145 Neil Road is a townhouse on Neil Road in Bukit Merah, Singapore. It was gazetted for conservation as part of the Blair Plain Conservation Area.

==Description==
The townhouse was decorated with cut porcelain pieces. It also features plaster relief mouldings depicting animals "rich in Chinese symbolism". According to the Urban Redevelopment Authority, the building is a "good example of a towkay's townhouse from the turn of the 20th century." The exterior of the building is currently painted in blue and features Chinese-language inscriptions, as well as friezes and glazed Peranakan tiles. Its doors and windows are made of timber. The building's five-foot way features flooring made of cement.

The floors of the ground floor feature tiles made of terracotta.

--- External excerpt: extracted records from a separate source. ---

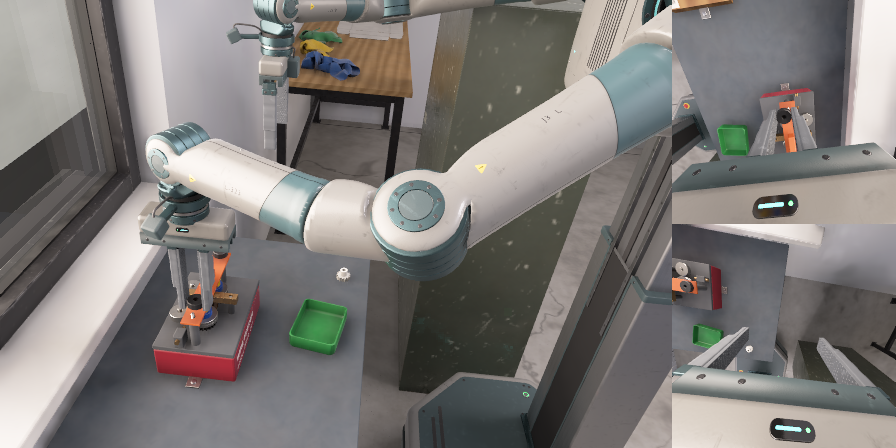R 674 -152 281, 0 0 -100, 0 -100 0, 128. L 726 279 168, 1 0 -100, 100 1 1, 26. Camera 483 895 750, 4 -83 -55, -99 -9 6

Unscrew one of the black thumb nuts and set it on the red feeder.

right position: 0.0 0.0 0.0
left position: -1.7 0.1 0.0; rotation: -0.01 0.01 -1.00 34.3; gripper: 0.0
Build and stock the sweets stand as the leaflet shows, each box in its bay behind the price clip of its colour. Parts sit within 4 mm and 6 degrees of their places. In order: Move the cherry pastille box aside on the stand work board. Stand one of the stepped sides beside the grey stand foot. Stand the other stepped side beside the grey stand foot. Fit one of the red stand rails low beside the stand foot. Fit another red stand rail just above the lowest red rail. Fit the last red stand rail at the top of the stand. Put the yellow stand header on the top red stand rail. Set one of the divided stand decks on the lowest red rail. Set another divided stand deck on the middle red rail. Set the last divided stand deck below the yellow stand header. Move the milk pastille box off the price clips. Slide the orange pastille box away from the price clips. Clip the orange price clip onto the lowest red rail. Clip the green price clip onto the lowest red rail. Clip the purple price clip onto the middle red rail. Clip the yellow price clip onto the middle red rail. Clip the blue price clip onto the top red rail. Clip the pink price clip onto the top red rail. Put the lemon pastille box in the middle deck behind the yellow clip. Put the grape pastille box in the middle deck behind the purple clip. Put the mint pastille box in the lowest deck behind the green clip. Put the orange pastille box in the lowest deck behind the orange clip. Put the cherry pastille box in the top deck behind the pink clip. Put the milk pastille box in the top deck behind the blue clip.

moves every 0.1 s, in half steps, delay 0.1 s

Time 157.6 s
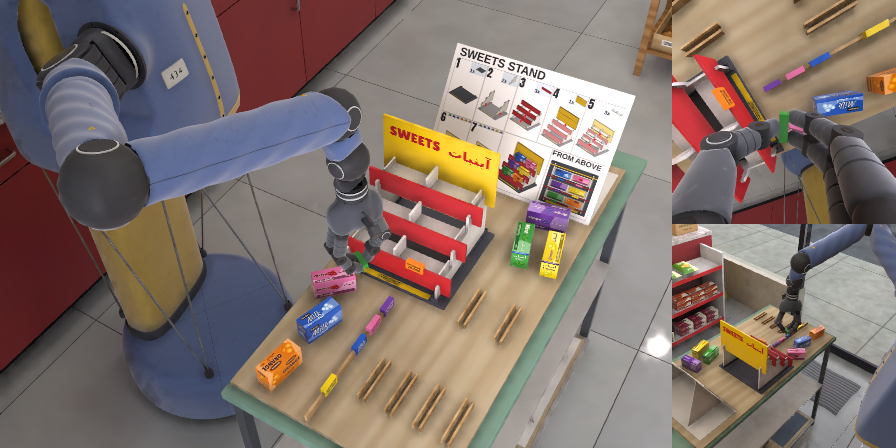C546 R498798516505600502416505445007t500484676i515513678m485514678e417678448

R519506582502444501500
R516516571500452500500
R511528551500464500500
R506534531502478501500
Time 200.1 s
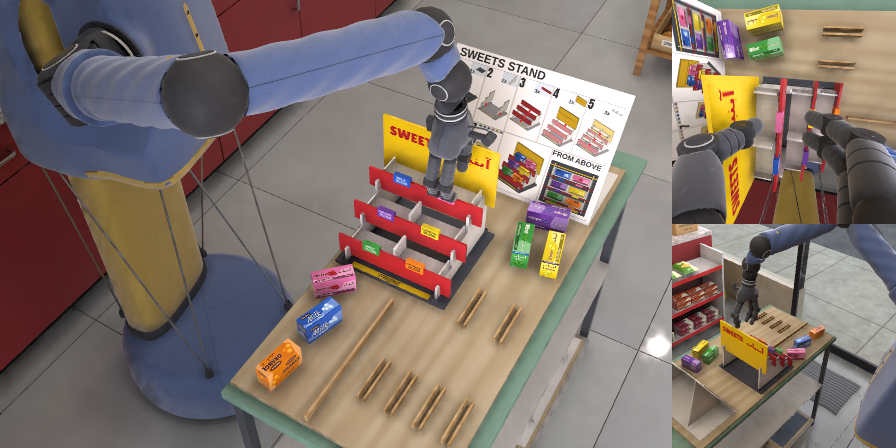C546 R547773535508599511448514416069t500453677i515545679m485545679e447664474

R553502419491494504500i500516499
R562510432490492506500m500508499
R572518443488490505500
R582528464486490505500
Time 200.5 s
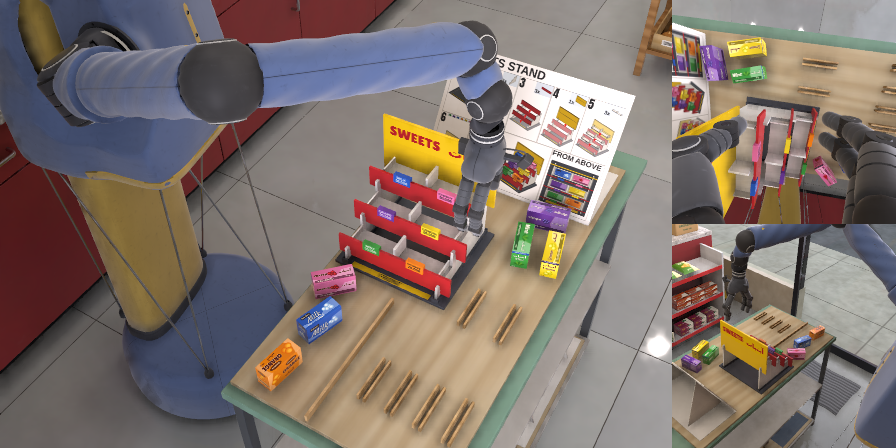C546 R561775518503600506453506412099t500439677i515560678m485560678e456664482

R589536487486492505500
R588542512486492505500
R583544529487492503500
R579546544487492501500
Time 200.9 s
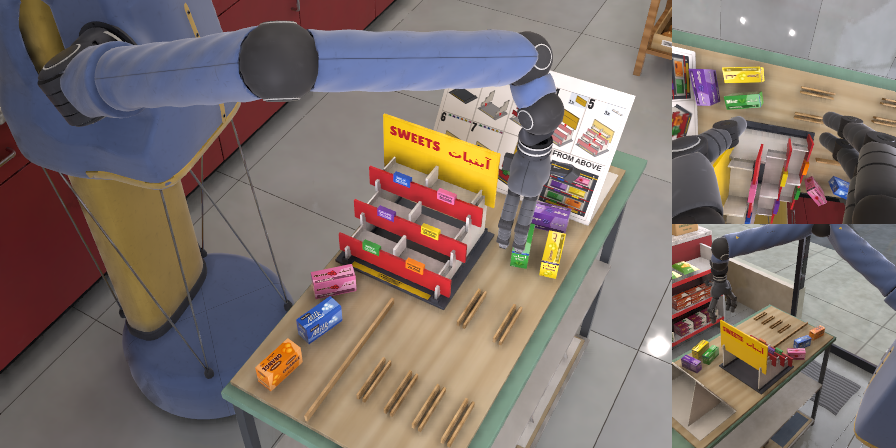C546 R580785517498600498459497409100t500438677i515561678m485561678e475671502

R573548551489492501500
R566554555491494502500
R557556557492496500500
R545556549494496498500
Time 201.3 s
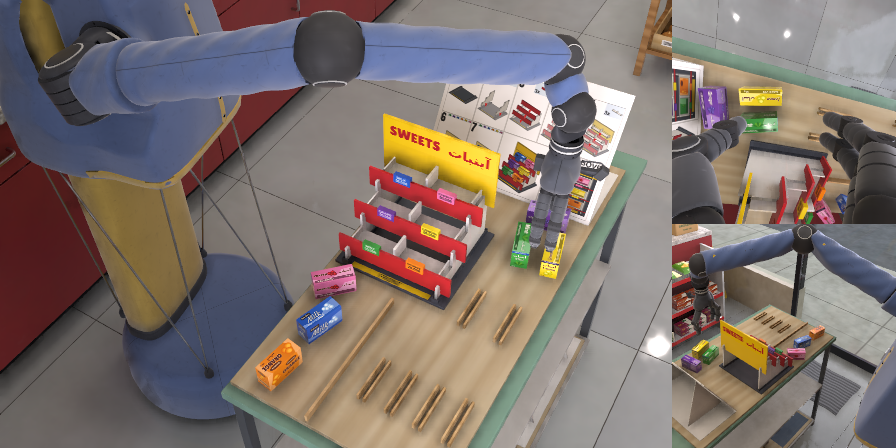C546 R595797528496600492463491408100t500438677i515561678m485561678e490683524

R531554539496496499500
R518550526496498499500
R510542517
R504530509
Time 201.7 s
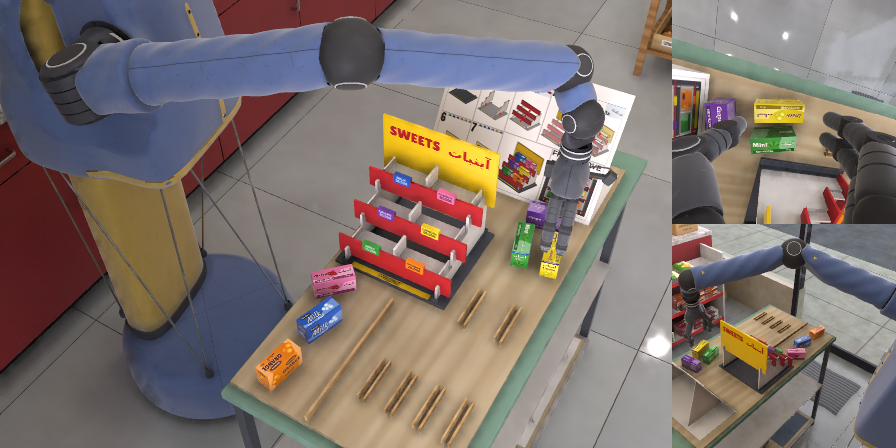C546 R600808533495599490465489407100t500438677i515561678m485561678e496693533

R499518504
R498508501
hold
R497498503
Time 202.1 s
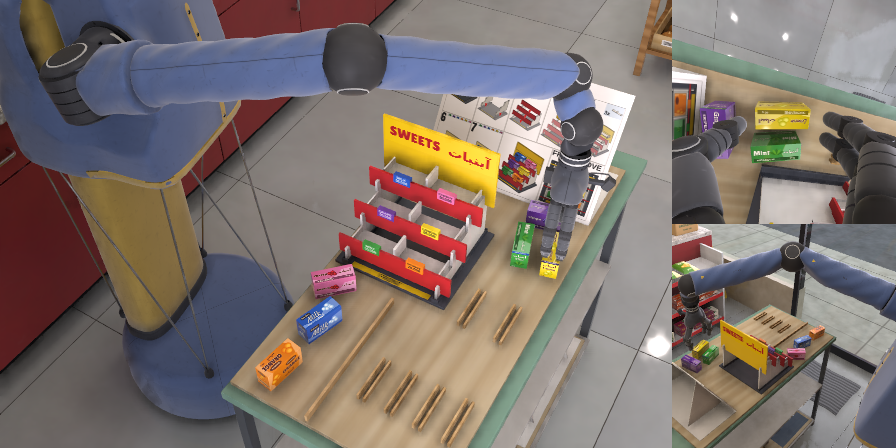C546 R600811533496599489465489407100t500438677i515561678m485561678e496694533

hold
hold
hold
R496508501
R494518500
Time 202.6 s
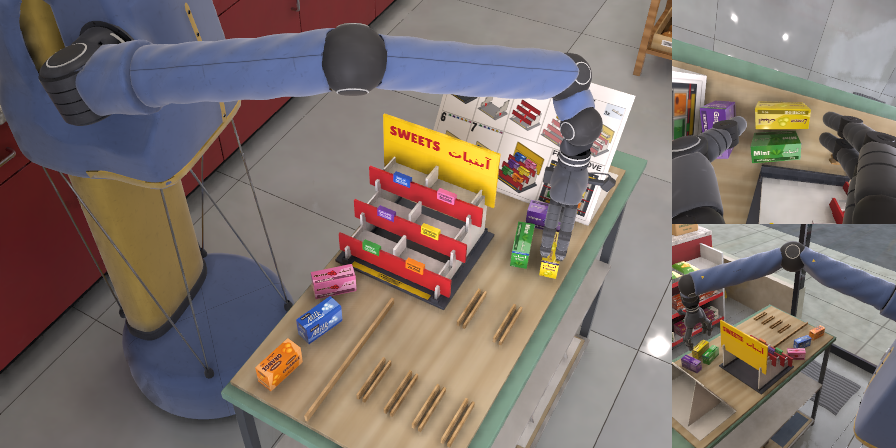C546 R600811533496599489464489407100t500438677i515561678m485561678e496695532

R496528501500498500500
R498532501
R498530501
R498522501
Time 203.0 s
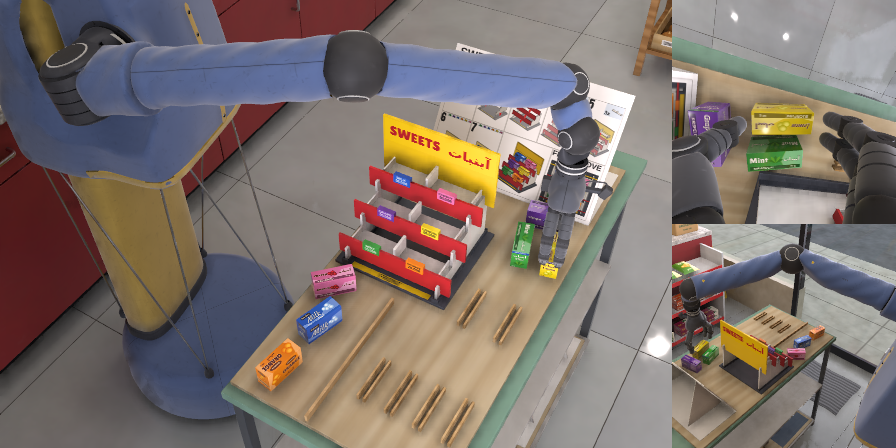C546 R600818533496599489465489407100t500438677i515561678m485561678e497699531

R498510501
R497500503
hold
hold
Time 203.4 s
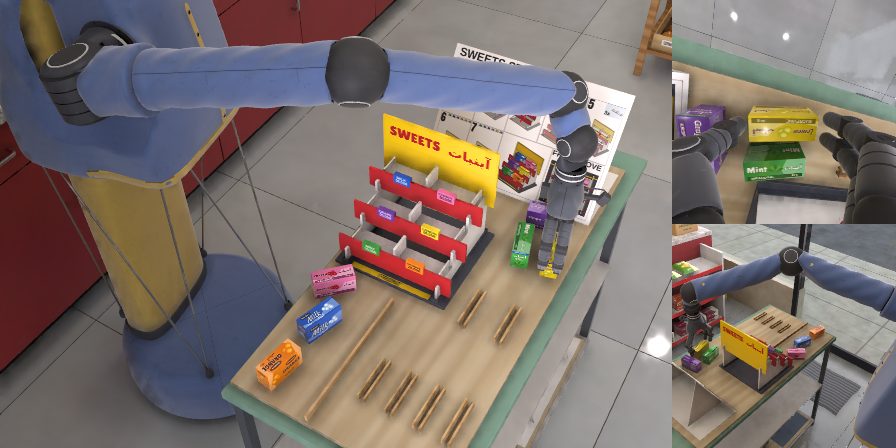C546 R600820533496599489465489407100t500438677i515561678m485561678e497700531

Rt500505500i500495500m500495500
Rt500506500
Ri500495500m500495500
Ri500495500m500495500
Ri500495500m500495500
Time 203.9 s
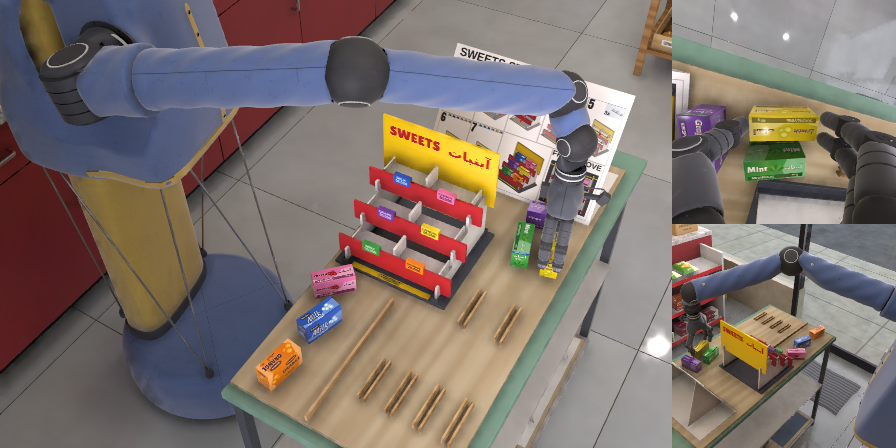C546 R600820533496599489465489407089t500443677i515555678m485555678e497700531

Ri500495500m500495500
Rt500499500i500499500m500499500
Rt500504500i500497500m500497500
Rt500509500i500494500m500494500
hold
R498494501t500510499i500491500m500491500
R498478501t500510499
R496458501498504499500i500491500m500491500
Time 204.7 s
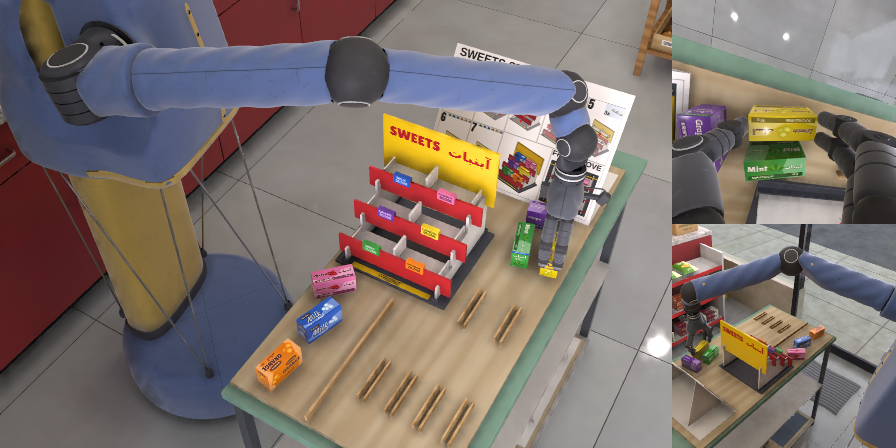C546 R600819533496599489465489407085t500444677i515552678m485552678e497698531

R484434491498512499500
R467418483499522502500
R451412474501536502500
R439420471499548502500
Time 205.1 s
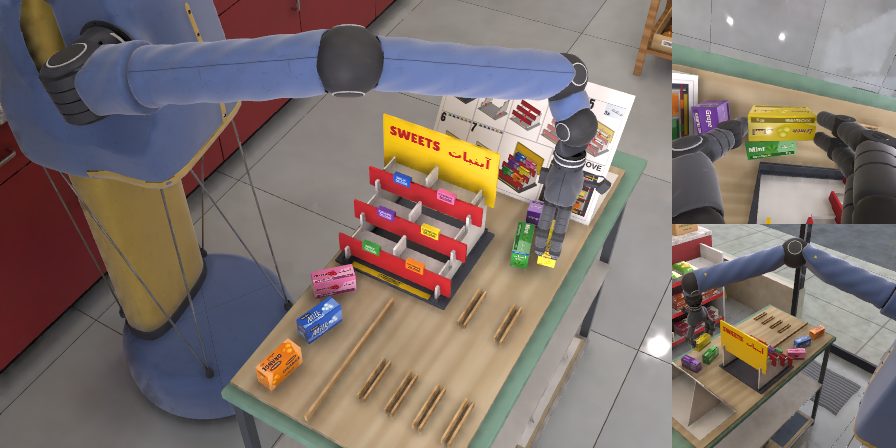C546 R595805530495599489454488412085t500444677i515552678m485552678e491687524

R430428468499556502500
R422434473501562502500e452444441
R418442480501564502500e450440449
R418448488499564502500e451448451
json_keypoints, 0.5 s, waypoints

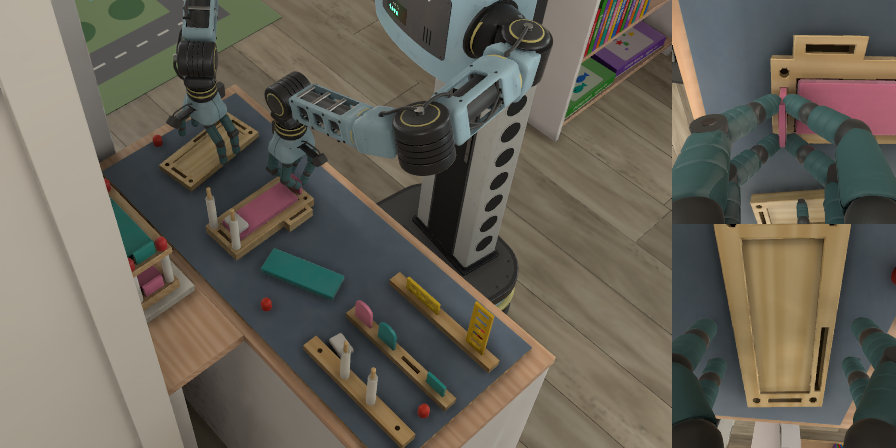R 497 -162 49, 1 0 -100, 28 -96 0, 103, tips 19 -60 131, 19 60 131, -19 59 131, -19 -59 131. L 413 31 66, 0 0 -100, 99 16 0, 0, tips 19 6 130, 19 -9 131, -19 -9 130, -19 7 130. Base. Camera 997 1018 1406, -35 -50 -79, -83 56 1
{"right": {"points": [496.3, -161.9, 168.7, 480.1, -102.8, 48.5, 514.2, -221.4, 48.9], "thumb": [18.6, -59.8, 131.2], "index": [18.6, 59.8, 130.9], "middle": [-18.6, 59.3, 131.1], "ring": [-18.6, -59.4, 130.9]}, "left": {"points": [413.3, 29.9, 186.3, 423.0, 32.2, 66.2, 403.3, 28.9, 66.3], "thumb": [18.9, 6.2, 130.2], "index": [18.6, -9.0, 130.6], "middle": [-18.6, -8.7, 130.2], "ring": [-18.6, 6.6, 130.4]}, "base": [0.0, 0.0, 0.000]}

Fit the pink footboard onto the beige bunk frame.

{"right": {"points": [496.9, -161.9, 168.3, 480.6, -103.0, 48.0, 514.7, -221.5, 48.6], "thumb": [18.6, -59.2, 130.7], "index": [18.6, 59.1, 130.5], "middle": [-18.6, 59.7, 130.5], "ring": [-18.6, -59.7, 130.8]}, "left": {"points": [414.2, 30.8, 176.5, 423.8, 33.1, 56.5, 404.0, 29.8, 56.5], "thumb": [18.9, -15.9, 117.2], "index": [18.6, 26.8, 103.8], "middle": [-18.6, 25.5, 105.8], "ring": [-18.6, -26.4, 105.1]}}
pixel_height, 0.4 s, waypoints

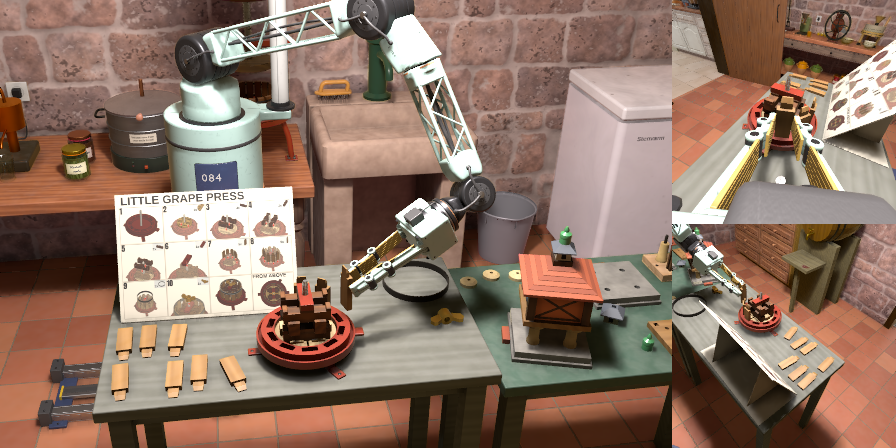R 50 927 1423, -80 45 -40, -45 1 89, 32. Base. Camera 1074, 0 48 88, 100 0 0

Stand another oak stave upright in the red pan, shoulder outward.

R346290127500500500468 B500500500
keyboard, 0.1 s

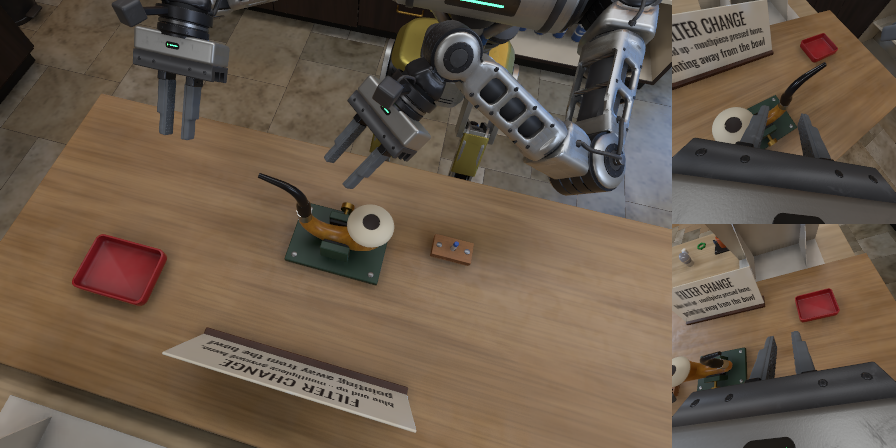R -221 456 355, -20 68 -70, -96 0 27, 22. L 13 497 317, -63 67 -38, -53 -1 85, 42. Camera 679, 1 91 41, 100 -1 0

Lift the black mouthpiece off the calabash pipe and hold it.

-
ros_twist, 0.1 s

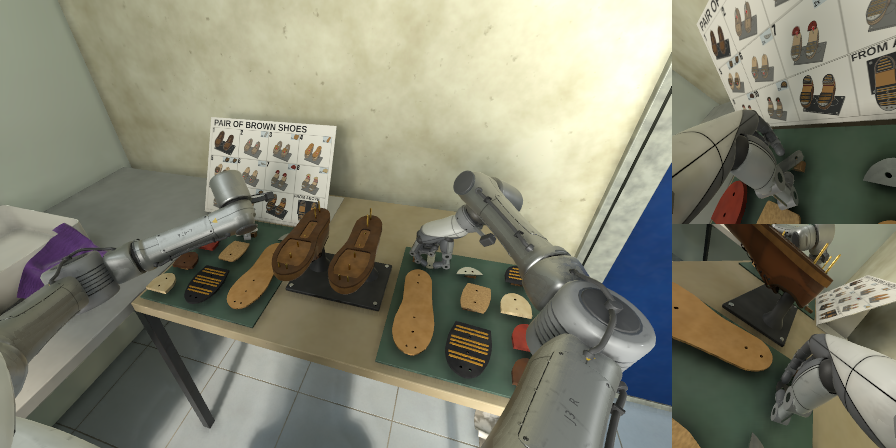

An open-air courtyard can be found within the building. The courtyard's centrepiece is a waterspout in the shape of a carp. The carp symbolises "perseverance and abundance" in Chinese mythology. The walls in the courtyard feature "antiquated pigmented cement wall tiles". An iron gate can be found on the second storey.

==History==
The townhouse served as the family home of Kway Mee Koo (1876–1940), a local builder. It was gazetted for conservation by the Urban Redevelopment Authority as part of the Blair Plain Conservation Area. By 2014, the property had already belonged to the family of businesswoman Ho Renyung for around 20 years. The townhouse was rented out to tenants before she returned to Singapore and decided to make the building her permanent residence.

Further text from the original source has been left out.